Unlike diagnosable conditions such as depression and anxiety, many people have experienced burnout. According to a 2021 survey, 52% of U.S. workers were experiencing burnout, an increase of 9% from pre-covid numbers. In addition, those who work over 40 hours a week are six times more likely to develop burnout. With longer working hours becoming the norm since the Covid pandemic, it is no surprise that burnout is becoming a problem for men worldwide.

Research defines burnout as a syndrome with three factors: exhaustion, cynicism, and a sense of ineffectiveness.

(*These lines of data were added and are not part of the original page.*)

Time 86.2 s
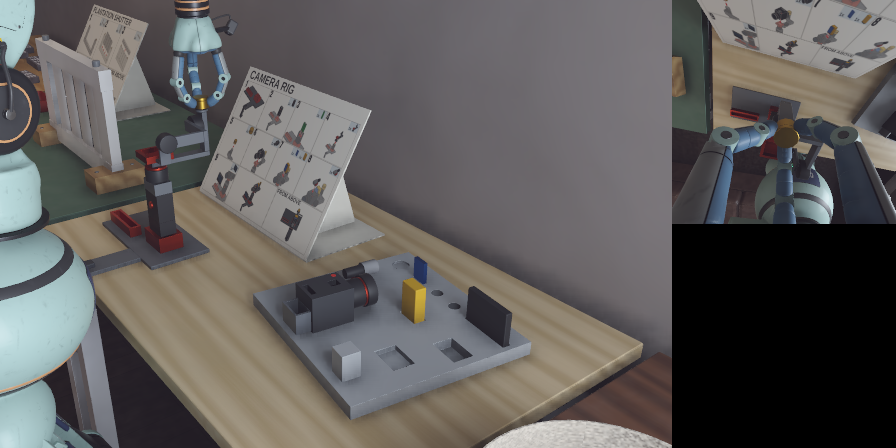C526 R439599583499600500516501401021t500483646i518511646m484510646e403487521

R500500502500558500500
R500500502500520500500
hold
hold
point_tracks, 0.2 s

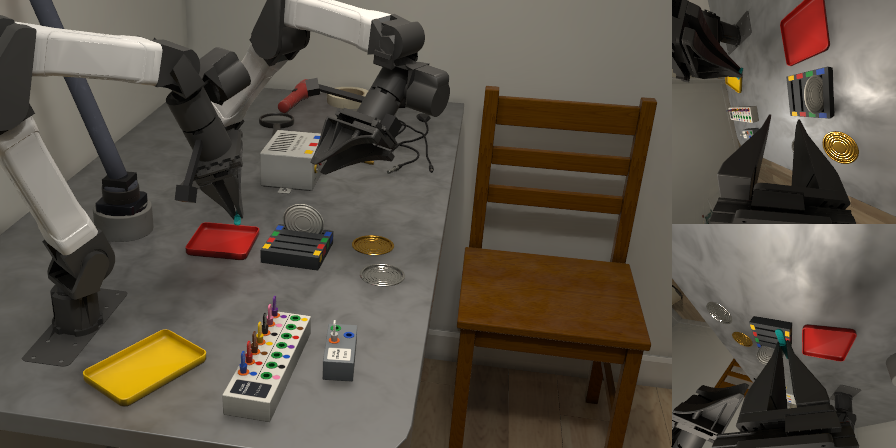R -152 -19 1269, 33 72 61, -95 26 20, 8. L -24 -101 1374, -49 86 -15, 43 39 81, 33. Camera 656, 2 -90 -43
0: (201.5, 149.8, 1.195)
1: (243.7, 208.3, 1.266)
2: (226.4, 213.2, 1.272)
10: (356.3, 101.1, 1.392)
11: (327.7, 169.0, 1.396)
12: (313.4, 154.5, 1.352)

It is common for women to report fatigue, and men claim they become more cynical. Cynicism is also referred to as depersonalization, distancing from emotion. It also implies a sign of competence: male-coded cultural archetypes such as the demanding coach or the brusque physician. Men can develop a feeling of pessimism and irritability that can seep into other areas of life, such as relationships. Depersonalization is the experience of feeling unreal, detached, and often unable to feel emotion, which would be stressful and upsetting for anyone. This can lead to inefficiency and a lack of productivity which further increases the prevalence of the previous symptoms. However, men find it harder to recognize signs of inefficiency in their work compared to women, possibly because men do not have the same health literacy as women.

Men still encounter the stereotype of breadwinner and being able to support a family. The Pew Research Center reported in 2017 that 71% of Americans thought this was important for a man to be a good husband. The way men burn out as fathers is also driven by the breadwinner ethos.

It is time to give men a break from these unrealistic and detrimental expectations. Men need to be supported to take care of themselves and have the freedom to admit when they are at their limit and seek help.